The qualities you need to do this properly are the same as those needed when you eventually get stalking on your own – time, perseverance, and patience.

Creeping through woodland as dawn breaks with your rifle somehow tugs on some very strong threads that join us to our primal forebears. The moment you spot a deer and wait for it to present a safe target, knowing that animal will be destined for the larder in a humane way, is an emotion hard to describe.

There is very little thinking time. But, if you have spotted the deer before it spots you, then your newly acquired skills should help deliver a satisfying outcome for you.

The gralloch and carcass inspection is a very necessary and vital task, which you will have trained for. And of course, the more you do the more you learn. 

Pick of the crop

Amongst my other outdoor pursuits is a 20-year passion for wild mushrooms. This is not a subject to be taken lightly either, and as before, research and safety are also paramount. The good mushrooms you can eat should be easily distinguishable, such as cep, girolle, hedgehog mushrooms, morels, parasol and a few more.

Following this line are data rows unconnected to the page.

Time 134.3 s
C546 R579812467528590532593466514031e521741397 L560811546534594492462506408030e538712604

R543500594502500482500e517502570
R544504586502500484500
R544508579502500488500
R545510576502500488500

If in doubt, don’t put it in the basket. This is exactly the same approach when you spot a deer, if it’s in season but not a safe shot, then don’t take it.

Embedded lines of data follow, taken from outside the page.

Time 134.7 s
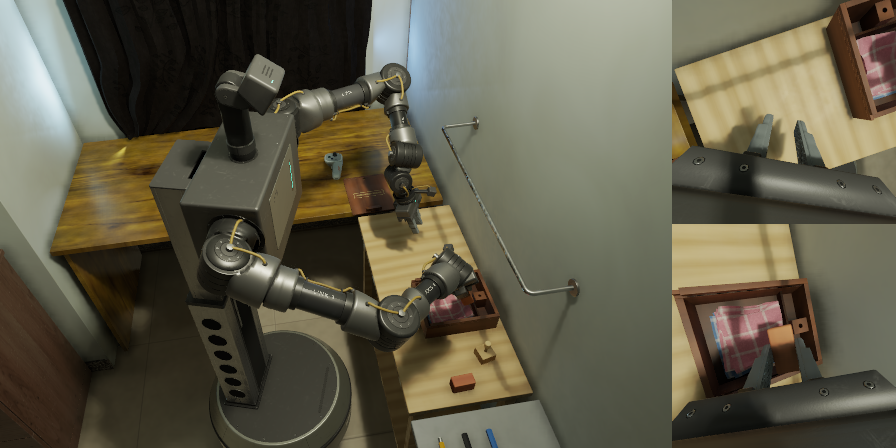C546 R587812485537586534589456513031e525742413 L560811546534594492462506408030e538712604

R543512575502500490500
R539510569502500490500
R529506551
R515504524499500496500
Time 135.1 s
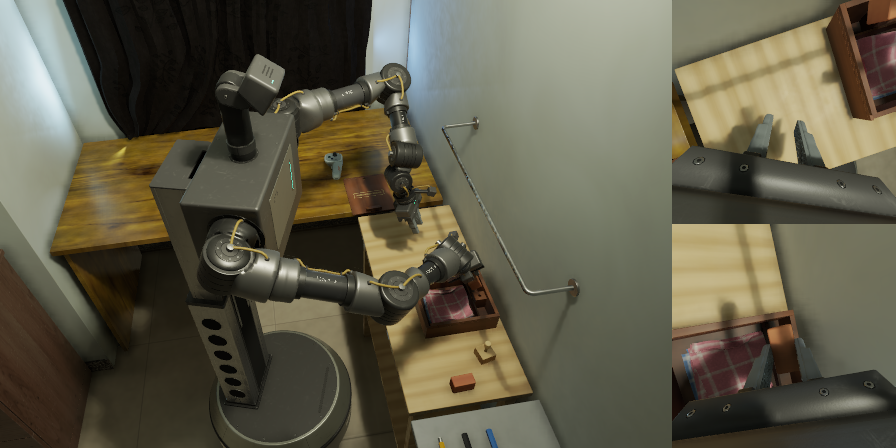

Near where I live, there are also an abundance of walnut trees. If you pick the nuts in early July while the skins are on and the shell is just forming, these will be ready for the winter months.

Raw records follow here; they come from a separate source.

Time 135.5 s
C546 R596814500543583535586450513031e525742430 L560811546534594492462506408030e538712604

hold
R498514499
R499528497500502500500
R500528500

So, with venison, wild mushrooms and picked walnuts, what better way to combine them at this time of year than create a lovely warming winter dish. Here’s my recipe:

Port and porter venison

  • Serves six (leftovers can be frozen)
  • 1.5 kg cubed and trimmed venison
  • 500 ml good dark porter beer
  • 250 ml port
  • A 350-500g jar of picked walnuts (drained)
  • 2 chopped cooking onions
  • 50-75g wild mushrooms, (Cep Chanterelles etc.) If unavailable, then chestnut mushrooms are fine
  • 1 large, crushed clove of garlic
  • 3 bay leaves
  • A few twigs of thyme
  • 1 teaspoon of juniper berries
  • 2 tablespoons of well-seasoned flour for thickening
  • Butter and cooking oil (equal amounts, just add as needed)


  1. Marinade the venison in the port and porter overnight, or for several hours, with the bay leaves thyme and juniper berries.
  2. Drain but keep the liquid aside.
  3. Dust the cubed venison in the flour mixture
  4. Brown off the venison in a large heavy casserole dish in batches using some of the butter and oil. Tip: put the browned venison on a plate as you go and don’t worry about the flour sticking to the pan.
  5. With the remainder of the oil/butter, soften the onions and add the mushrooms and garlic in the same pan creating a floury/buttery/oil mixture
  6. Add the marinade with the herbs and the venison.
  7. Bring to the boil on the hob then cover and cook for 1-1.5 hours in a medium oven, gas mark 3/4 (165 degrees Celsius).
  8. Give it a good stir and if needed, you may want to thicken and season to taste.
  9. Add the pickled walnuts and cook for another hour or so.

We are really dealing with the “heavy engineering” of cookery here. The timings can allow for longer if needed, and don’t get too precious about exact quantities either: it’s hard to ruin this dish!

  1. Before serving, pick out the thyme stalks and pull through a fork to release the leaves back into the casserole.
  2. Ideally serve with creamy mashed potatoes and some braised red cabbage.